Secret Chineses spy chips hidden in internet servers

Discussion in 'computers, web and general tech' started by Crispy, Oct 4, 2018.

  1. Crispy

    Crispy The following psytrance is baṉned: All

    Tiny chips smaller than the tip of a pencil were put into server motherboards, in the factory, by a dedicated branch of the PLA. These motherboards found their way into data centers all over the world. They sit behind all other security measures and allow unfettered access to the compromised machines.

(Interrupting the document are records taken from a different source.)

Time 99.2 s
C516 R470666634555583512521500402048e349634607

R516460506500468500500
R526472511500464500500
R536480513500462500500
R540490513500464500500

    Bloomberg - Are you a robot?

    The (American owned and run, but Chinese manufactured) server company in question's stock price:

    8ball and mrs quoad like this.
  2. Saul Goodman

    Saul Goodman It's all good, man

    That's excellent. Proper spy shit :D
    Pickman's model likes this.
  3. S☼I

    S☼I I don't want your poxy mint

    "Hmmmm....we see this user from North East Lincolnshire spends an inordinate amount of time on Friday evenings searching for information on guitars, videos of 1980s football and browsing niche forums on space simulators and baby-eating"
  4. mrs quoad

    mrs quoad Well-Known Member

    Chips :cool:
    Enviro and gentlegreen like this.
  5. Riklet

    Riklet procrastinación

    No surprise theyre all denying it. No idea what to think... how can Bloomberg prove it?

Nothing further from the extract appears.